Health & Fitness
It's April and Michael Culbert is talking about Tyrell Dueck in his ornately decorated office at the controversial Tijuana cancer clinic where the young Canadian was being treated.
"If the boy dies, it'll be blamed on something we did. If he lives, it'll be credited to the treatment he received before all this court nonsense," said the vice-president of the American Biologics Clinic.
Shaking the gold bracelets that dripped off his wrists, Culbert smirked when asked, ``Do you think all the media attention at the clinic is disturbing Tyrell or other patients?'' ``We didn't ask for this, we didn't solicit this, we didn't know the Dueck family from a hole in the wall,'' he said. ``But all this attention is publicity you just can't buy.''
Cancer killed Tyrell Dueck.
Not the Saskatchewan government, not the Tijuana clinic where he spent three weeks, not the media who focused on him, and not his parents.

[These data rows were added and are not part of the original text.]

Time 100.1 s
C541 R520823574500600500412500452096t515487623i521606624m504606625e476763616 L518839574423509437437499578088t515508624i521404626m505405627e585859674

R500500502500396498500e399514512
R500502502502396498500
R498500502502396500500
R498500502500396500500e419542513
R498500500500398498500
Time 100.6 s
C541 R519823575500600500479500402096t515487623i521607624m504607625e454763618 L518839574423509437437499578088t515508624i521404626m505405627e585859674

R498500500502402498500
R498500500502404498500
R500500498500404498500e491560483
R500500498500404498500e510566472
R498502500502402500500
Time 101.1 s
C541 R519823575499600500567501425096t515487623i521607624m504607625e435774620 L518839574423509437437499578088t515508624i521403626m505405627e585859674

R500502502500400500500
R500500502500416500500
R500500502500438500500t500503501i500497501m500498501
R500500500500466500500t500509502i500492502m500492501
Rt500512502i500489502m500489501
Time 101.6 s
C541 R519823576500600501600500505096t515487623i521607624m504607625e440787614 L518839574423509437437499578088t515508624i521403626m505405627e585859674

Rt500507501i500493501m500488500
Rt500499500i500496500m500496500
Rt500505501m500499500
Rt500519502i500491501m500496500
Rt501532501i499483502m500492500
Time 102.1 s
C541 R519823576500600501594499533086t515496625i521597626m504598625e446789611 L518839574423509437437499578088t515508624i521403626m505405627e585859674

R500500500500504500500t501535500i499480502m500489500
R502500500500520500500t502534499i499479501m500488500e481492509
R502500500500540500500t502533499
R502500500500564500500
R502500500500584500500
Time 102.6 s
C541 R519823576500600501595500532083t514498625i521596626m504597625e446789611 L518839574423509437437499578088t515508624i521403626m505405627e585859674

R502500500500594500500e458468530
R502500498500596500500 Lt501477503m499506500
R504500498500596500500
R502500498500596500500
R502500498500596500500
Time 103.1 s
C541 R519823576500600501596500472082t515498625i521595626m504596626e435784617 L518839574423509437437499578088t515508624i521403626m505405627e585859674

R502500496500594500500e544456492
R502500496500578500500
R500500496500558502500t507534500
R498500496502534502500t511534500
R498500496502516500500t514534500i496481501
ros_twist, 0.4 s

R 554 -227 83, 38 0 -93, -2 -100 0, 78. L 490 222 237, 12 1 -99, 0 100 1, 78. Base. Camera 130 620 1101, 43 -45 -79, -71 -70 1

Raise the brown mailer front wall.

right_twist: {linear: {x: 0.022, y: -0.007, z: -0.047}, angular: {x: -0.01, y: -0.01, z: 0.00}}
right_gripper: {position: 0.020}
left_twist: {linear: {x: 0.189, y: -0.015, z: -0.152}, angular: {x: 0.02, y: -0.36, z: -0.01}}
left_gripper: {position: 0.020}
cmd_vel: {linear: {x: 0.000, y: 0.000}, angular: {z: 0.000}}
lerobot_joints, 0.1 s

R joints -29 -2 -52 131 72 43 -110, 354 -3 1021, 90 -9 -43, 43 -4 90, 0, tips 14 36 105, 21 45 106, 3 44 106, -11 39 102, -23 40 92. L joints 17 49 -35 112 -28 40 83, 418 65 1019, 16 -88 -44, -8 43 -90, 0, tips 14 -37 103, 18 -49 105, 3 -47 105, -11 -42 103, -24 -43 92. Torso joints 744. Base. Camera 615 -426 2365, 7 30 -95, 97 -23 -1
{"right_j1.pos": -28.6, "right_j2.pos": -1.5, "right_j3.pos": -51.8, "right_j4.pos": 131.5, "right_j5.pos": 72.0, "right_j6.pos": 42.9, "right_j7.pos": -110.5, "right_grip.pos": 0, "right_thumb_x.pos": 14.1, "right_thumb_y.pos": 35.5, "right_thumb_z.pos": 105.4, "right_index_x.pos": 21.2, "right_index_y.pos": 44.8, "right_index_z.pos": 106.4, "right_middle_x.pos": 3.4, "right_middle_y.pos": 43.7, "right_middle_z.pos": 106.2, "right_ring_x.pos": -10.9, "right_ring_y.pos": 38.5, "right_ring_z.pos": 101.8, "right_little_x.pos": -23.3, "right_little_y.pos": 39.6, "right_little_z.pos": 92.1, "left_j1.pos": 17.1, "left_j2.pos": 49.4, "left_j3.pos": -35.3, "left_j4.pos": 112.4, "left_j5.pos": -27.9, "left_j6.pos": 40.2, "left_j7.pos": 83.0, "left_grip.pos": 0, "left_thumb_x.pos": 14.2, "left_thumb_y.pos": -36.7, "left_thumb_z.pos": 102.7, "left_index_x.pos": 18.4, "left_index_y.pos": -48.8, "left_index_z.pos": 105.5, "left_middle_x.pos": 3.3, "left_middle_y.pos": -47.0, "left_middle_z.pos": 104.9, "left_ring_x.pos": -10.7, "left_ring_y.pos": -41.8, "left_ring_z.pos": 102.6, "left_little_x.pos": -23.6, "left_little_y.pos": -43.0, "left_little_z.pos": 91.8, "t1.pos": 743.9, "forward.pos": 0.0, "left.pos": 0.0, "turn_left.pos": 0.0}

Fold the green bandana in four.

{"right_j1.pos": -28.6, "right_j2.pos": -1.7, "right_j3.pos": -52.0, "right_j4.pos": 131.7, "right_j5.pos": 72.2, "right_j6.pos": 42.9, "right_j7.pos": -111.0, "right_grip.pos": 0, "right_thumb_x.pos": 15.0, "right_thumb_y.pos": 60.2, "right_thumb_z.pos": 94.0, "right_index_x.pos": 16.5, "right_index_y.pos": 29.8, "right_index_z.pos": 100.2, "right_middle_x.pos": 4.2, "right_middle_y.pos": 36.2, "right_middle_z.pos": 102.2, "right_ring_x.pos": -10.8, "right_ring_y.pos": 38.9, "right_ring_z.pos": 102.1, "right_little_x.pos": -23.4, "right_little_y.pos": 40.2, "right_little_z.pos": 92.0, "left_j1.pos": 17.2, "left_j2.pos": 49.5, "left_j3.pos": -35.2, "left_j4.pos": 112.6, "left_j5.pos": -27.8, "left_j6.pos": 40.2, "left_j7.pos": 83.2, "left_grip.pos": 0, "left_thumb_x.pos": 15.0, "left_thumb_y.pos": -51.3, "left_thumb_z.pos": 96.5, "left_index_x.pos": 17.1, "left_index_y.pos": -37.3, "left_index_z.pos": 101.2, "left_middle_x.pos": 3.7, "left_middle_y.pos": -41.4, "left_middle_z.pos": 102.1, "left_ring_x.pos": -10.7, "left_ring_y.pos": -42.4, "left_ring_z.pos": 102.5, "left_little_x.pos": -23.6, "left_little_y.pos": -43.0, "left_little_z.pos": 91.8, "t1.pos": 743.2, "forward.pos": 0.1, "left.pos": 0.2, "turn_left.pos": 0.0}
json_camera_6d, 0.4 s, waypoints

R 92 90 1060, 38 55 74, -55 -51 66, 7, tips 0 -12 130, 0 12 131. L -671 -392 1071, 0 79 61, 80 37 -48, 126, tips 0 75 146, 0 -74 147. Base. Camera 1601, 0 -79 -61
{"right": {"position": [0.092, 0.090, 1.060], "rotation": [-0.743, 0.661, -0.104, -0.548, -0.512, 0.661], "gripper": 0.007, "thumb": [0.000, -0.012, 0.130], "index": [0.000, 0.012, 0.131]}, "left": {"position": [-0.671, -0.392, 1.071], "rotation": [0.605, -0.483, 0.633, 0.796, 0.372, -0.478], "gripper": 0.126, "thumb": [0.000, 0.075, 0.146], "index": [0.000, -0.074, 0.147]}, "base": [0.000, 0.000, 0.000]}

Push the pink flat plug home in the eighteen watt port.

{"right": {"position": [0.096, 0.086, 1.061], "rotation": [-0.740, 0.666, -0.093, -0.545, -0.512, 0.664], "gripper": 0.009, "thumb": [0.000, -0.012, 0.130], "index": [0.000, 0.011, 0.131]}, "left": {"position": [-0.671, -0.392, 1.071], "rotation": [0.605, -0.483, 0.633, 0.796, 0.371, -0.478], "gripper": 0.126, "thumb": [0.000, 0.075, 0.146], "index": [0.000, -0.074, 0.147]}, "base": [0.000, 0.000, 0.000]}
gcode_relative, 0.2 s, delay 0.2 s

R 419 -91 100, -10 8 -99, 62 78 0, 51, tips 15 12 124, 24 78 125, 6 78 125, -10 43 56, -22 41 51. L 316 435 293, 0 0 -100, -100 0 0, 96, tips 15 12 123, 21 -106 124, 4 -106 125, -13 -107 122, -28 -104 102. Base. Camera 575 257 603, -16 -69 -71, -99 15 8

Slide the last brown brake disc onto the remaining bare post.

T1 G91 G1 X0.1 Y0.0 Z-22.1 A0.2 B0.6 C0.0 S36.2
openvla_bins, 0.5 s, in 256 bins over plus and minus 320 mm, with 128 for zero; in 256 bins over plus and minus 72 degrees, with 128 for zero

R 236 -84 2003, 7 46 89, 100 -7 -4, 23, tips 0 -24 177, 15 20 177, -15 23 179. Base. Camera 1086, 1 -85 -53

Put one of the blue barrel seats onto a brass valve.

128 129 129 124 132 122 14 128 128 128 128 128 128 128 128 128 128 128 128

The only villain in the story of the sweet, soft-spoken 13-year-old Canadian boy who died Wednesday night was his untreated osteosarcoma, diagnosed following his Oct. 1 birthday last year.
Despite Tyrell's obvious killer, he was given no weapons with which to fight.
When diagnosed, the doctors' advice was straightforward: His cancer was aggressive and needed to be fought immediately with rounds of chemotherapy and an amputation of his right leg from the knee down.
If he complied with this treatment, he had a 65-per-cent chance of survival.
To a teenager, this prospect may have loomed more devastating than death itself. Standing firmly behind him were his evangelical Christian parents and their church, who balked at such treatment.
Enter the American Biologics Clinic - a Mexican centre where amputations are replaced by fruit breakfasts and chemotherapy by shark cartilage and apricot pit extracts.
Talk to any employee at the clinic and the philosophy is clear: It's ``us'' against ``them''; the ``alternative'' fighting the ``establishment.''
American Biologic's Culbert said the established medical community is consumed with taking patients' money using ``barbaric'' treatments.
Yet one week at the clinic costs a minimum of $6,000.
Tyrell wanted to go to the clinic. He was taken to court by Saskatchewan's social services department. He then underwent nearly two complete courses of chemotherapy until March 1, when he refused treatment for the second time. He skipped three appointments in March for tests to check whether the cancer had spread.
He went to court again. On March 18, Justice Allison Rothery found that Tyrell was not competent to make his own medical decisions. She said the boy was being influenced by his father, who believes that natural remedies and prayer can cure the illness.
She also upheld an earlier court order that gave the Saskatchewan government the power to make medical decisions on the boy's behalf.
One conversation with the Dueck family and the basis for Rothery's decision is clear: Tyrell could not act independently of his father.
However loving a father Tim Dueck is, he is also a proud man who makes it clear that no one in his family will speak without his approval.
By the time Tyrell returned to the hospital to resume treatment, doctors had devastating news: The cancer had spread to his lungs. Even with treatment, he now had only a 10-per-cent chance of survival, and doctors decided at that point not to force treatment on the boy.
The news was bittersweet for the family. Obviously devastated by the diagnosis, they also rejoiced over the fact that they were free to take their ill son thousands of kilometres away to a Mexican clinic, where they felt he would be cured.
The Tijuana clinic is set in the heart of the gritty border town.
Inside, a pungent medicinal, fruity smell fills the halls - likely from the laetril, an apricot pit extract that is banned in Canada since it has been proven to have no effect in fighting cancer.
When Tyrell was there, the clinic - which has been open since the mid-1970s - had dozens of patients. Over the years, it has seen more than 20,000 patients, many of them Canadian.
Tyrell spent most of his three weeks at the clinic lying on a bed in a large room on the ground-floor hospital wing.
Tim Dueck told reporters his son's colour had returned and he was feeling better. Sitting on his large bed, his trademark baseball cap at his side, Tyrell looked pale and drained.
An average of 879 children aged 14 and under are diagnosed with cancer each year in Canada and 176 die. Statistics show that while child cancer rates have jumped 25 per cent since 1970, the death rate has dropped 60 per cent.
Looking at Tyrell with a useless IV drip of apricot pits flowing into his body - knowing cancer raced throughout his body, his swollen leg stretched out in front of him - it was evident he was going to die.
Canadian doctors said he would likely die within a year.
He died 70 days after he returned home from Tijuana, where his family spent $65,000 on his treatment.
Nobody killed Tyrell Dueck.
Cancer took his life. It's just too bad he didn't get a real chance to fight it.